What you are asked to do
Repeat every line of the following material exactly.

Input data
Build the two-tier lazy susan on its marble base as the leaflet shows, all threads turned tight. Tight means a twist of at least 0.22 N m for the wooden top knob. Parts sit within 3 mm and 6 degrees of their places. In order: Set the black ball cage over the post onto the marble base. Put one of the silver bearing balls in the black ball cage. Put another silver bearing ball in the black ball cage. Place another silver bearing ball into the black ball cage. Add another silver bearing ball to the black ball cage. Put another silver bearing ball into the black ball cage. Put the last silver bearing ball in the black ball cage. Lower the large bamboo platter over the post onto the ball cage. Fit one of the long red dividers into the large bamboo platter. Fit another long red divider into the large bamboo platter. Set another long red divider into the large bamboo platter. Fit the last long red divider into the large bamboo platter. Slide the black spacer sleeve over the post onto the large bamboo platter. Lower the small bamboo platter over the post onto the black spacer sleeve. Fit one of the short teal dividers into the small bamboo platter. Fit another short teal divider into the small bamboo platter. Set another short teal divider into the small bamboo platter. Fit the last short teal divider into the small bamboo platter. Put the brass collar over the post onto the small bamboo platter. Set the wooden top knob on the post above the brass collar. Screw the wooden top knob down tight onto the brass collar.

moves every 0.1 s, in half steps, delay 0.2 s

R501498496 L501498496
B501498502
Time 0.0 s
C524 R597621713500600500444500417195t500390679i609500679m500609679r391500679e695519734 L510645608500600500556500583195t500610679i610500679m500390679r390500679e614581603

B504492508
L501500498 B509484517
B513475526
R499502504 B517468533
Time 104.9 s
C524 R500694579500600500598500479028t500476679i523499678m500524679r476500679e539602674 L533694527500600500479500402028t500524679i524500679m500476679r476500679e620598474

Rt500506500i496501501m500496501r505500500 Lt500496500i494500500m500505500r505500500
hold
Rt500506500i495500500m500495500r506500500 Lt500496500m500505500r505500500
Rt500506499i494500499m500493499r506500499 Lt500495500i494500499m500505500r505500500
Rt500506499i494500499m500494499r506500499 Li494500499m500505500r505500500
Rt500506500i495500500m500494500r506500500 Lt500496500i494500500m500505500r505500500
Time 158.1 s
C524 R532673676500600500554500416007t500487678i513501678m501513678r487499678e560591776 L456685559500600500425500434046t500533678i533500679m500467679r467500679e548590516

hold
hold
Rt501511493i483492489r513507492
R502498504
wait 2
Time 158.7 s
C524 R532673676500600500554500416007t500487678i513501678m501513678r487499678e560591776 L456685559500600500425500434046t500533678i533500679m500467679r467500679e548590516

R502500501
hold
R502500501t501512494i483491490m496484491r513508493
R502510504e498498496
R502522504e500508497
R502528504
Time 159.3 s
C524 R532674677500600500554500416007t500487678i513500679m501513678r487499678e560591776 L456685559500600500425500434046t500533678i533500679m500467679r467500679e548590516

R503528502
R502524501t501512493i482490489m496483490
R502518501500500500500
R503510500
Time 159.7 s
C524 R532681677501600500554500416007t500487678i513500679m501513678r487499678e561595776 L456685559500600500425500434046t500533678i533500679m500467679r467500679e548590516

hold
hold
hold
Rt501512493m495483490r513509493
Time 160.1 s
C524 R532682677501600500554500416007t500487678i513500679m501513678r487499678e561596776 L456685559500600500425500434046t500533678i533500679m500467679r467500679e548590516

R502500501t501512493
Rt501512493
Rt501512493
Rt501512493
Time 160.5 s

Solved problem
Build the two-tier lazy susan on its marble base as the leaflet shows, all threads turned tight. Tight means a twist of at least 0.22 N m for the wooden top knob. Parts sit within 3 mm and 6 degrees of their places. In order: Set the black ball cage over the post onto the marble base. Put one of the silver bearing balls in the black ball cage. Put another silver bearing ball in the black ball cage. Place another silver bearing ball into the black ball cage. Add another silver bearing ball to the black ball cage. Put another silver bearing ball into the black ball cage. Put the last silver bearing ball in the black ball cage. Lower the large bamboo platter over the post onto the ball cage. Fit one of the long red dividers into the large bamboo platter. Fit another long red divider into the large bamboo platter. Set another long red divider into the large bamboo platter. Fit the last long red divider into the large bamboo platter. Slide the black spacer sleeve over the post onto the large bamboo platter. Lower the small bamboo platter over the post onto the black spacer sleeve. Fit one of the short teal dividers into the small bamboo platter. Fit another short teal divider into the small bamboo platter. Set another short teal divider into the small bamboo platter. Fit the last short teal divider into the small bamboo platter. Put the brass collar over the post onto the small bamboo platter. Set the wooden top knob on the post above the brass collar. Screw the wooden top knob down tight onto the brass collar.

moves every 0.1 s, in half steps, delay 0.2 s

R501498496 L501498496
B501498502
Time 0.0 s
C524 R597621713500600500444500417195t500390679i609500679m500609679r391500679e695519734 L510645608500600500556500583195t500610679i610500679m500390679r390500679e614581603

B504492508
L501500498 B509484517
B513475526
R499502504 B517468533
Time 104.9 s
C524 R500694579500600500598500479028t500476679i523499678m500524679r476500679e539602674 L533694527500600500479500402028t500524679i524500679m500476679r476500679e620598474

Rt500506500i496501501m500496501r505500500 Lt500496500i494500500m500505500r505500500
hold
Rt500506500i495500500m500495500r506500500 Lt500496500m500505500r505500500
Rt500506499i494500499m500493499r506500499 Lt500495500i494500499m500505500r505500500
Rt500506499i494500499m500494499r506500499 Li494500499m500505500r505500500
Rt500506500i495500500m500494500r506500500 Lt500496500i494500500m500505500r505500500
Time 158.1 s
C524 R532673676500600500554500416007t500487678i513501678m501513678r487499678e560591776 L456685559500600500425500434046t500533678i533500679m500467679r467500679e548590516

hold
hold
Rt501511493i483492489r513507492
R502498504
wait 2
Time 158.7 s
C524 R532673676500600500554500416007t500487678i513501678m501513678r487499678e560591776 L456685559500600500425500434046t500533678i533500679m500467679r467500679e548590516

R502500501
hold
R502500501t501512494i483491490m496484491r513508493
R502510504e498498496
R502522504e500508497
R502528504
Time 159.3 s
C524 R532674677500600500554500416007t500487678i513500679m501513678r487499678e560591776 L456685559500600500425500434046t500533678i533500679m500467679r467500679e548590516

R503528502
R502524501t501512493i482490489m496483490
R502518501500500500500
R503510500
Time 159.7 s
C524 R532681677501600500554500416007t500487678i513500679m501513678r487499678e561595776 L456685559500600500425500434046t500533678i533500679m500467679r467500679e548590516

hold
hold
hold
Rt501512493m495483490r513509493
Time 160.1 s
C524 R532682677501600500554500416007t500487678i513500679m501513678r487499678e561596776 L456685559500600500425500434046t500533678i533500679m500467679r467500679e548590516

R502500501t501512493
Rt501512493
Rt501512493
Rt501512493
Time 160.5 s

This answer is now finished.